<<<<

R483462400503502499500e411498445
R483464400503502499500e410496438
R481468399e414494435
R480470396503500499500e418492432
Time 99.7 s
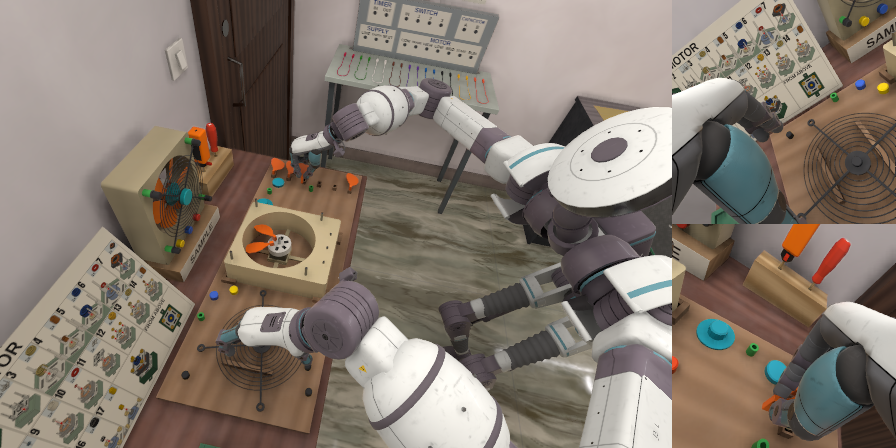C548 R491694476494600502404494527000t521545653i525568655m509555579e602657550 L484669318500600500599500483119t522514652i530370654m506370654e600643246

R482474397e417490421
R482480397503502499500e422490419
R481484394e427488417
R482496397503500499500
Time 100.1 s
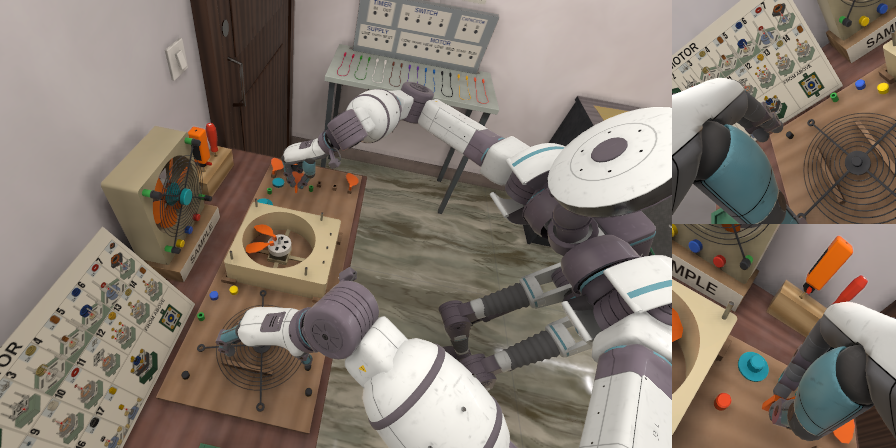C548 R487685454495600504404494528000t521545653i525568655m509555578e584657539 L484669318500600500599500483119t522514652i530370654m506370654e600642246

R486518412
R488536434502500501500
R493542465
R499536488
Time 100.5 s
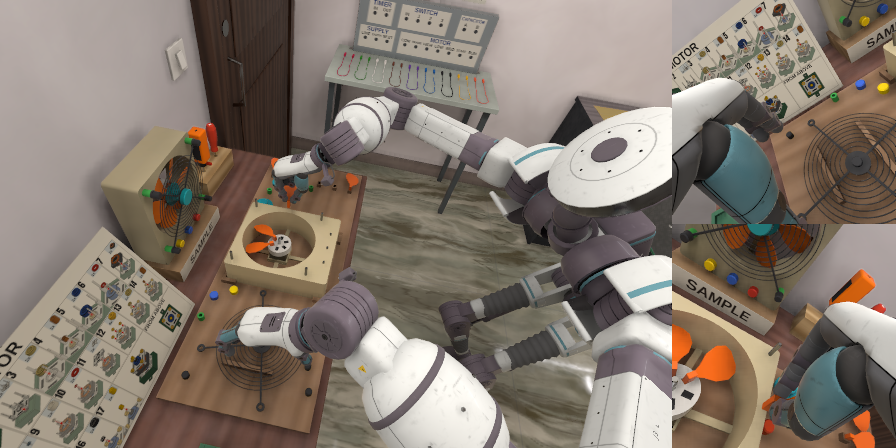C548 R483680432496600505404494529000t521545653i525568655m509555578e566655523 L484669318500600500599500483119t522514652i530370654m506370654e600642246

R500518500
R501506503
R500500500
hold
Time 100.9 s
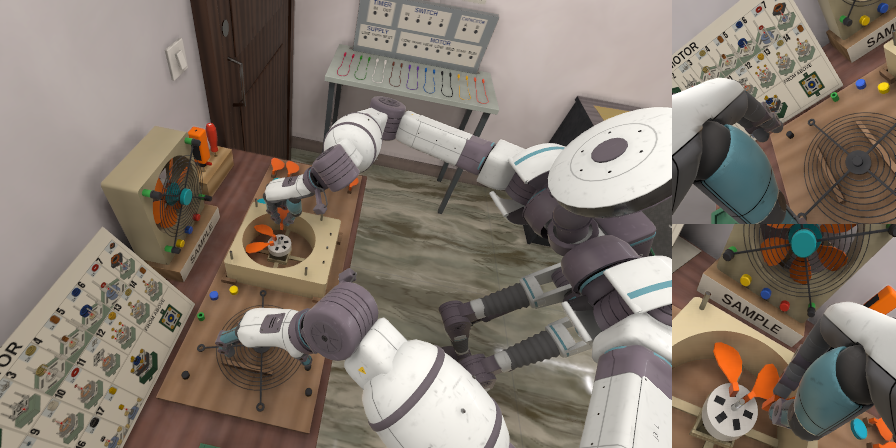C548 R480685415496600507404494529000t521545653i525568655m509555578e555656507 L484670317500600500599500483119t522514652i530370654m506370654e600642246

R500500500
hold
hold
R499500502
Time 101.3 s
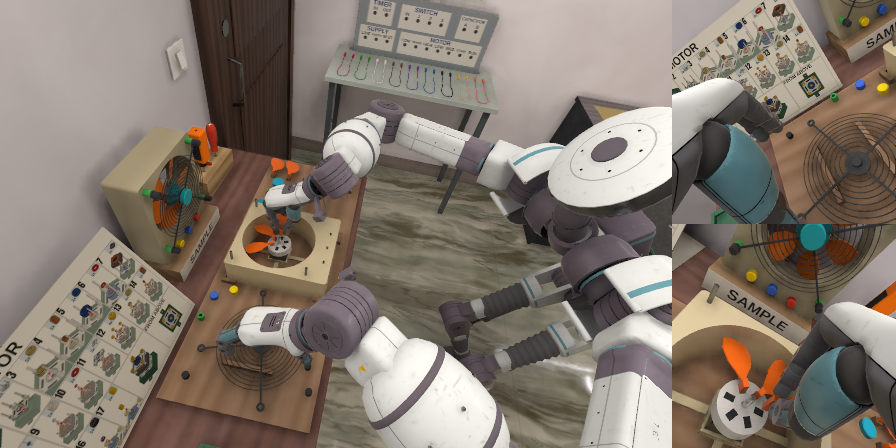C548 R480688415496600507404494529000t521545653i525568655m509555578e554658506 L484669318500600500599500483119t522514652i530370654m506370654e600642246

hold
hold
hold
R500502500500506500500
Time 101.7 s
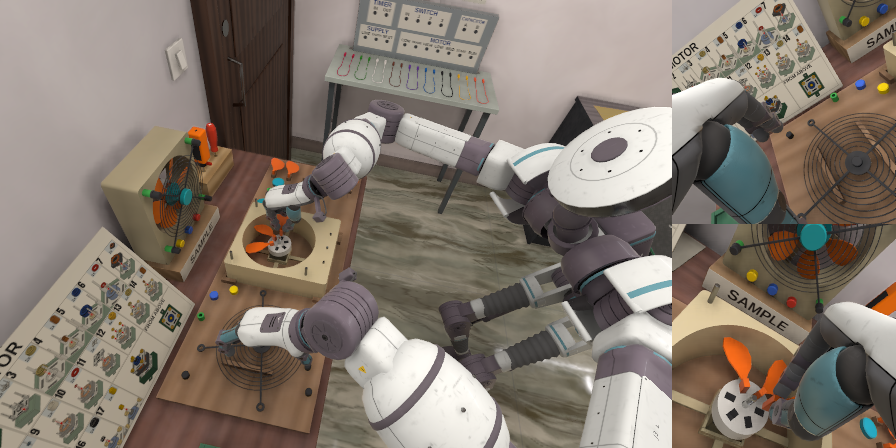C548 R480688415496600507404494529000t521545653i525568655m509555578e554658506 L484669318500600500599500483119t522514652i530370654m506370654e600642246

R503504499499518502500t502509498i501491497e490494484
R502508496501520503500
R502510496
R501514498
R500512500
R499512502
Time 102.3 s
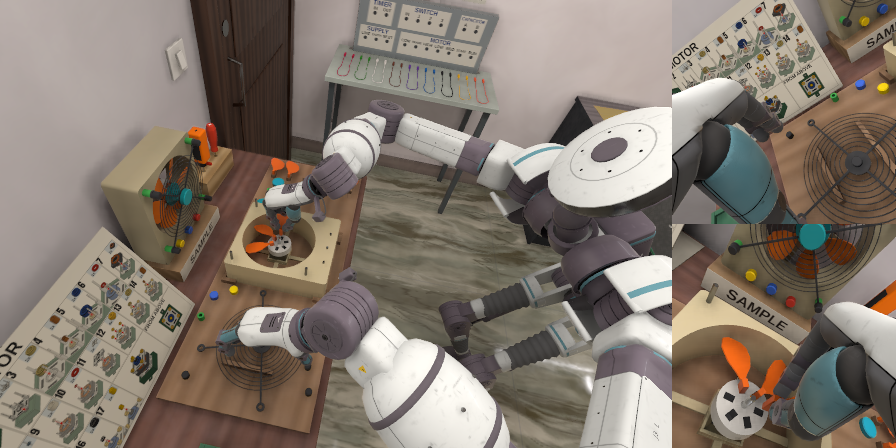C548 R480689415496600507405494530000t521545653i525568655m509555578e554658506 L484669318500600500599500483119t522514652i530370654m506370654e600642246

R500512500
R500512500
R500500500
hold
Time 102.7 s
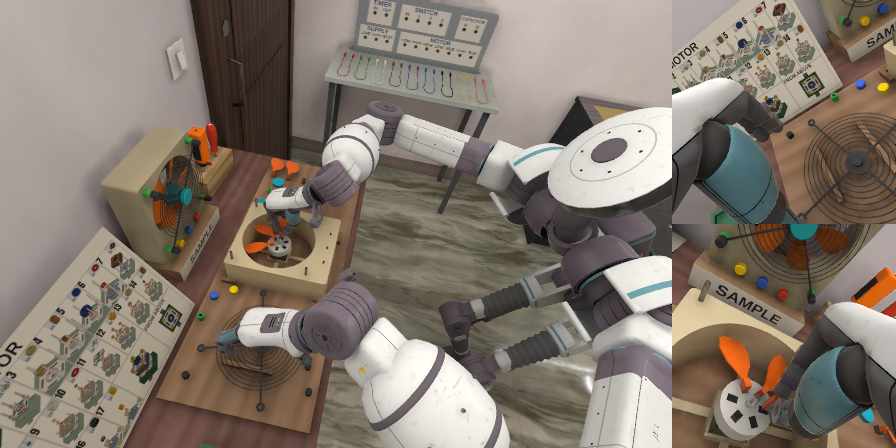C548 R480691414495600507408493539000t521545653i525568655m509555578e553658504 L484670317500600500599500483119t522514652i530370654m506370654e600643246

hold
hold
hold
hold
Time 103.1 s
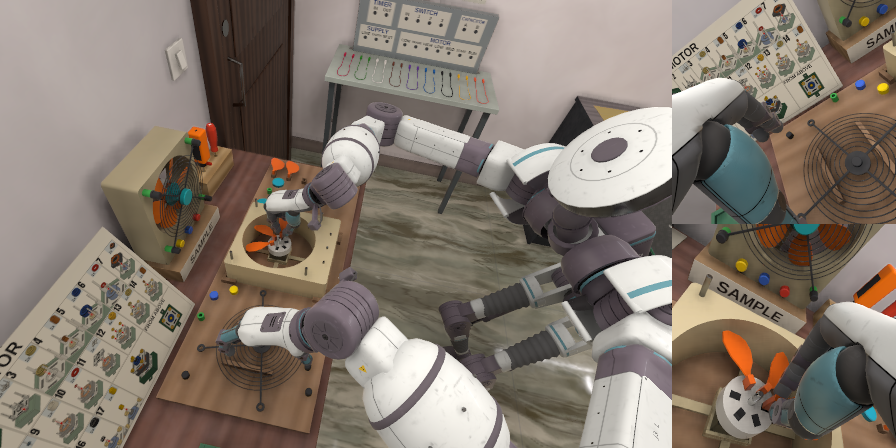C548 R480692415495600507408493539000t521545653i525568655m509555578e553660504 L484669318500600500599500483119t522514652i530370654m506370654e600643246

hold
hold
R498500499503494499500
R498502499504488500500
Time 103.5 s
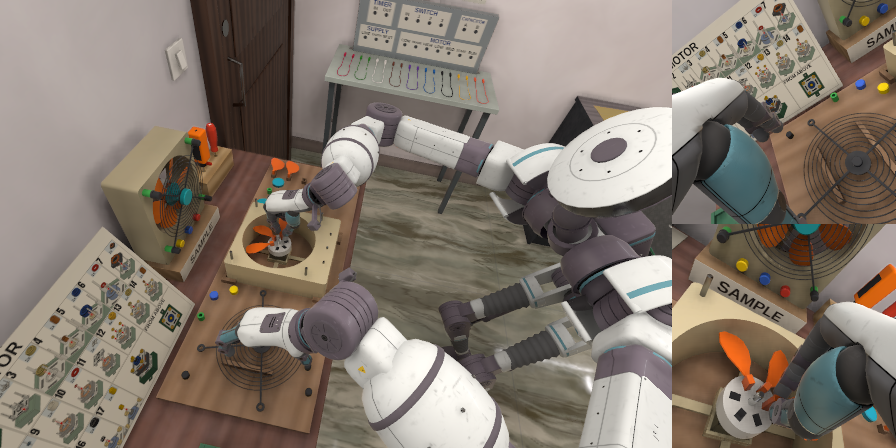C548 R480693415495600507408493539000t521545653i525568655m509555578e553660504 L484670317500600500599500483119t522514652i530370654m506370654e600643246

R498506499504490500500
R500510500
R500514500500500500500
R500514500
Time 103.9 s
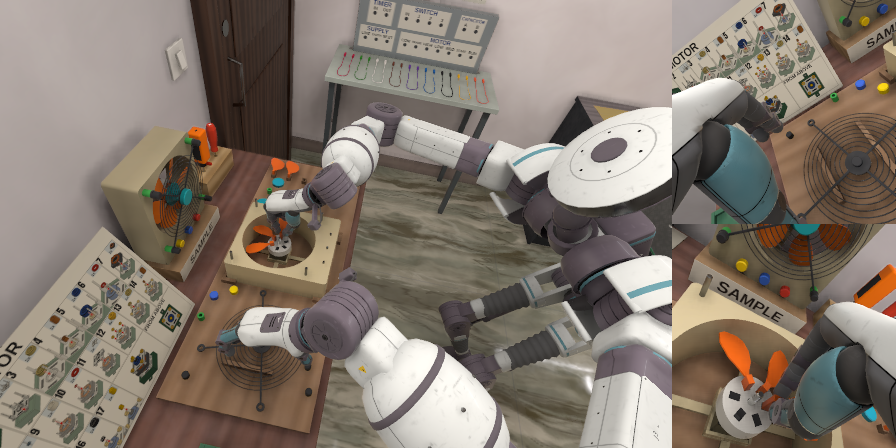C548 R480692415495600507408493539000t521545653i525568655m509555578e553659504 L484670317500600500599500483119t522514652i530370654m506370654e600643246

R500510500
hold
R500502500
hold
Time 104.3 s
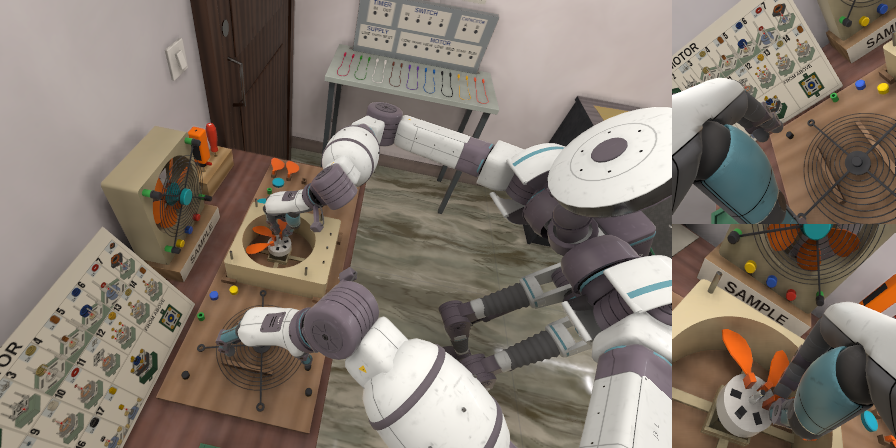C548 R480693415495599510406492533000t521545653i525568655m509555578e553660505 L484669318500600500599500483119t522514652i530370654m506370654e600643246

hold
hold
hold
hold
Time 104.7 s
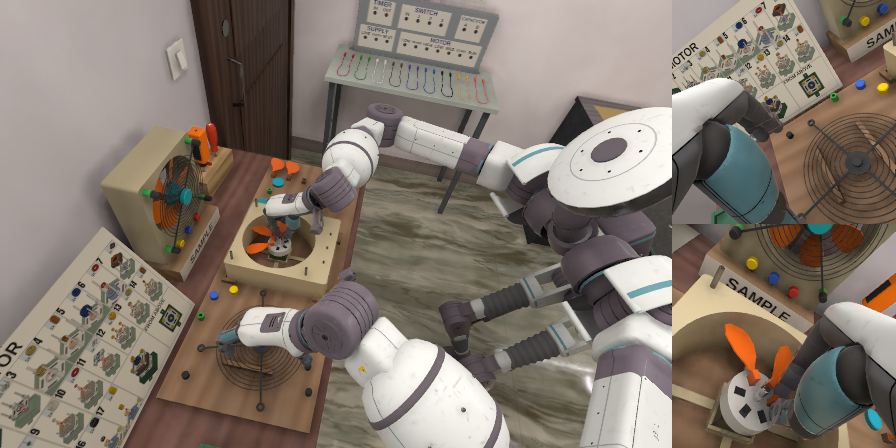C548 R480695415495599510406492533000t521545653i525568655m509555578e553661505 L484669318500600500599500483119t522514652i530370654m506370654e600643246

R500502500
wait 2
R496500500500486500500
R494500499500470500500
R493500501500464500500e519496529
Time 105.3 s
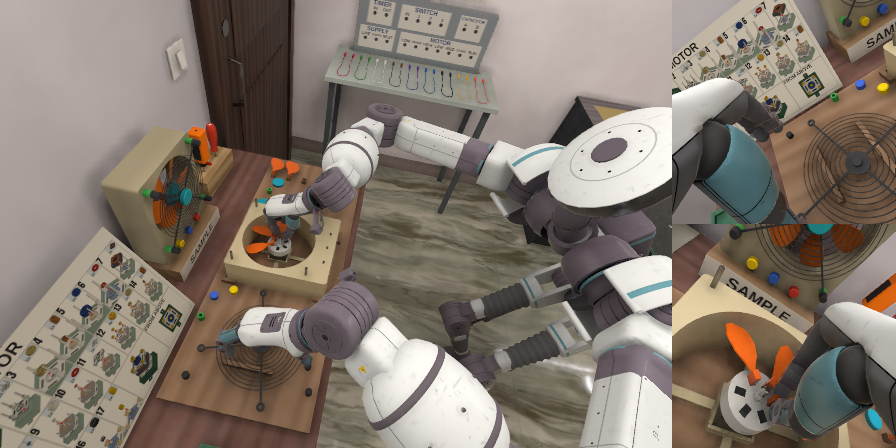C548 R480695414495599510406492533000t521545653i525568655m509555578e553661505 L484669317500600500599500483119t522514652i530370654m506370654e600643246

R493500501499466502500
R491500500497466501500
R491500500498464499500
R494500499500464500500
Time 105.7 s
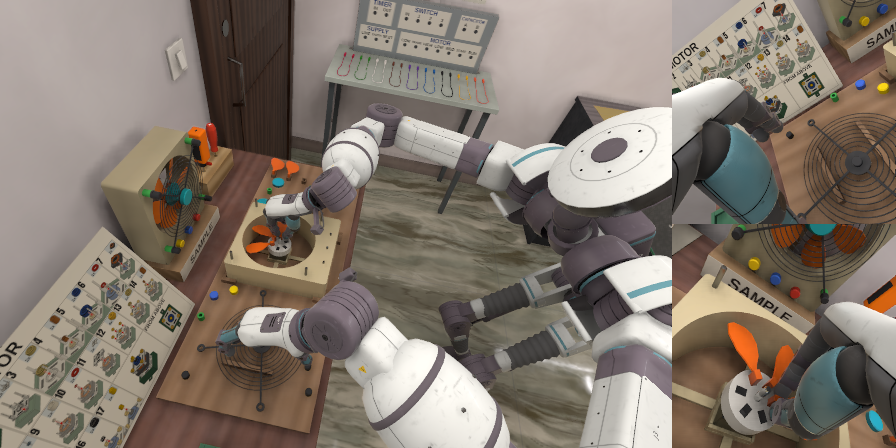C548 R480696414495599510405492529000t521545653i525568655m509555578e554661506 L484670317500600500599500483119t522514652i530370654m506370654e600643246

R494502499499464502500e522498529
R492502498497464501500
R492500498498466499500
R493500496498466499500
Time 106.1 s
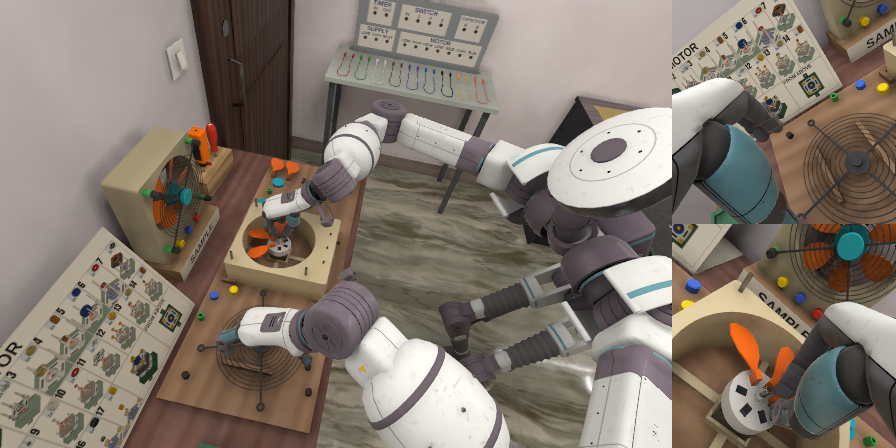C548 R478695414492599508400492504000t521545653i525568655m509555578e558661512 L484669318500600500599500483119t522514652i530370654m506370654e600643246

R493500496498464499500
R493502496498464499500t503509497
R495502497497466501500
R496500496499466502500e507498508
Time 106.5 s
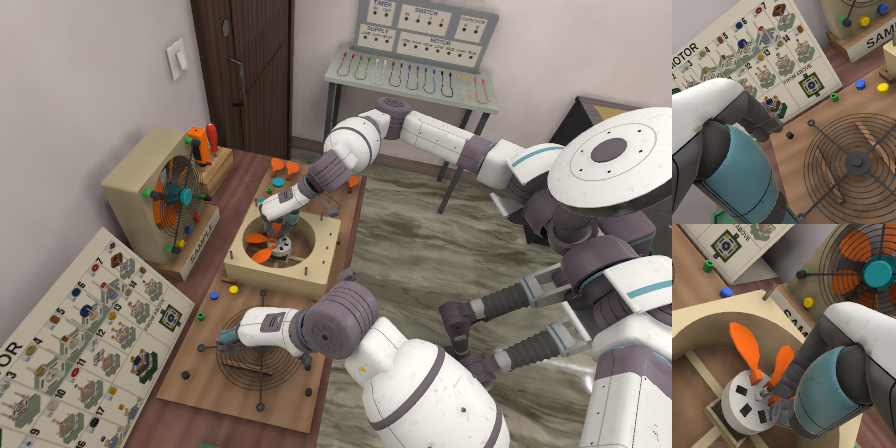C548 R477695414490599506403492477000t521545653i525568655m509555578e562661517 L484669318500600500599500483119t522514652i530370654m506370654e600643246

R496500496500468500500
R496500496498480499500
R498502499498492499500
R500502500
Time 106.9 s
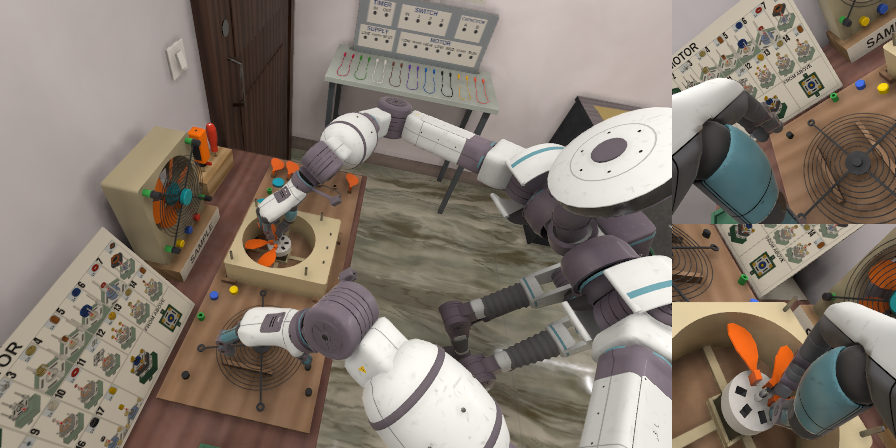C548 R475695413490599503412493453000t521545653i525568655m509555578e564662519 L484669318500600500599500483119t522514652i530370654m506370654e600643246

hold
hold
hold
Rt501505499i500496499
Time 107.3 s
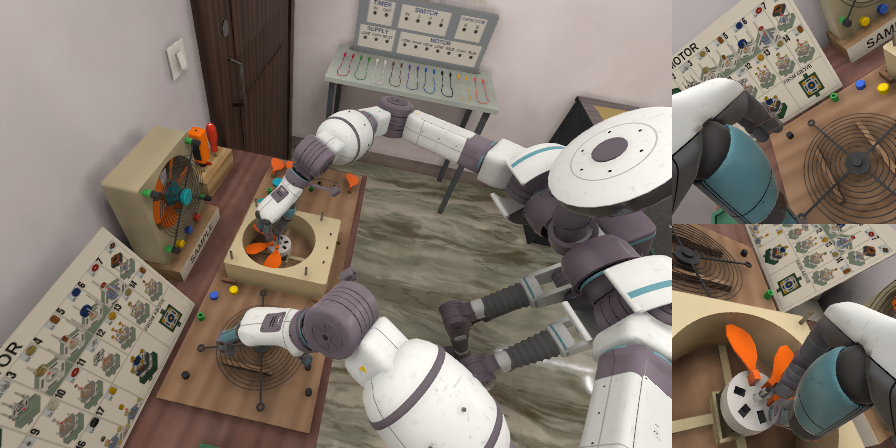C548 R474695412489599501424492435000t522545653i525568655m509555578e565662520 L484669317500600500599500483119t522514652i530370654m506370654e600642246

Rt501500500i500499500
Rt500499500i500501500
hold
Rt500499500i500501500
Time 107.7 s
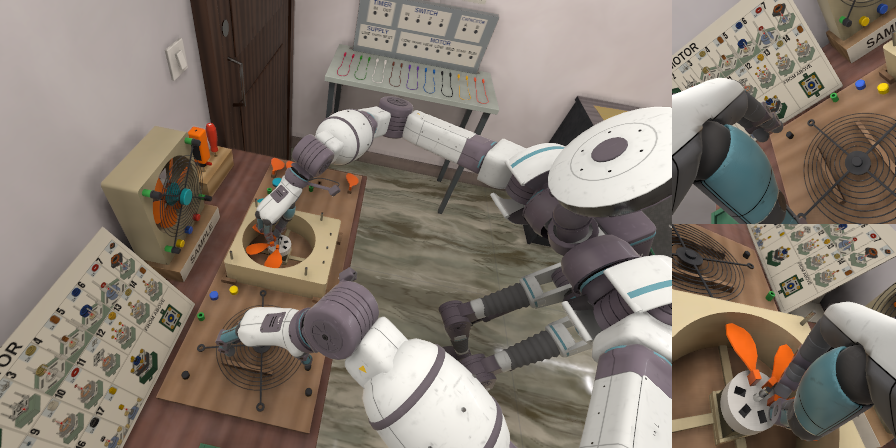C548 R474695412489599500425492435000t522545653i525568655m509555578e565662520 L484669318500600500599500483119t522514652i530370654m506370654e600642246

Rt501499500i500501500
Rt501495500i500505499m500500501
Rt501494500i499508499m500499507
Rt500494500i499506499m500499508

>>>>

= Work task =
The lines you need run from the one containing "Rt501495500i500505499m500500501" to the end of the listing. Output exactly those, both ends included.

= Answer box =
Rt501495500i500505499m500500501
Rt501494500i499508499m500499507
Rt500494500i499506499m500499508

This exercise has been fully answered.